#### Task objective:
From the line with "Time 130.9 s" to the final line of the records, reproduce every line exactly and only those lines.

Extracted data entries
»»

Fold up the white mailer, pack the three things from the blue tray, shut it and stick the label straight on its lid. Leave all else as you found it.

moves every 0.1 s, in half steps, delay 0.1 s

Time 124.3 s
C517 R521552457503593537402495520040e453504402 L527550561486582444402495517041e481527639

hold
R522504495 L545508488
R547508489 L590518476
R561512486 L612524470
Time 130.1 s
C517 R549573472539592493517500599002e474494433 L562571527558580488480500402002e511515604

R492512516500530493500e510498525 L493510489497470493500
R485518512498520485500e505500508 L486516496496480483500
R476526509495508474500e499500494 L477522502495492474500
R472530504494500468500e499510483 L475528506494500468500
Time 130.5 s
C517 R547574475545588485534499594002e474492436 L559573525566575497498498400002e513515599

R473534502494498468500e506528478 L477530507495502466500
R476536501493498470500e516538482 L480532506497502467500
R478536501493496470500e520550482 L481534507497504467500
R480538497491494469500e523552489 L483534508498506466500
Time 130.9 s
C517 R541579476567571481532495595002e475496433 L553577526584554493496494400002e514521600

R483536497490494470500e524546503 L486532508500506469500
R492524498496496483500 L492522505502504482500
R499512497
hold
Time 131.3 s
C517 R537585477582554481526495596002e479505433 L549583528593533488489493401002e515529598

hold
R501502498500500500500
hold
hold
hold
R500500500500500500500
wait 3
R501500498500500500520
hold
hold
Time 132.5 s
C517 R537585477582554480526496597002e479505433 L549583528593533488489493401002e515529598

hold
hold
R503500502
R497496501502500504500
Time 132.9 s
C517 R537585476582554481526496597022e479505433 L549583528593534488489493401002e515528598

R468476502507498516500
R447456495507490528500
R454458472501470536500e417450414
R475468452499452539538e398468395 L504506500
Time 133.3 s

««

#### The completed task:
Time 130.9 s
C517 R541579476567571481532495595002e475496433 L553577526584554493496494400002e514521600

R483536497490494470500e524546503 L486532508500506469500
R492524498496496483500 L492522505502504482500
R499512497
hold
Time 131.3 s
C517 R537585477582554481526495596002e479505433 L549583528593533488489493401002e515529598

hold
R501502498500500500500
hold
hold
hold
R500500500500500500500
wait 3
R501500498500500500520
hold
hold
Time 132.5 s
C517 R537585477582554480526496597002e479505433 L549583528593533488489493401002e515529598

hold
hold
R503500502
R497496501502500504500
Time 132.9 s
C517 R537585476582554481526496597022e479505433 L549583528593534488489493401002e515528598

R468476502507498516500
R447456495507490528500
R454458472501470536500e417450414
R475468452499452539538e398468395 L504506500
Time 133.3 s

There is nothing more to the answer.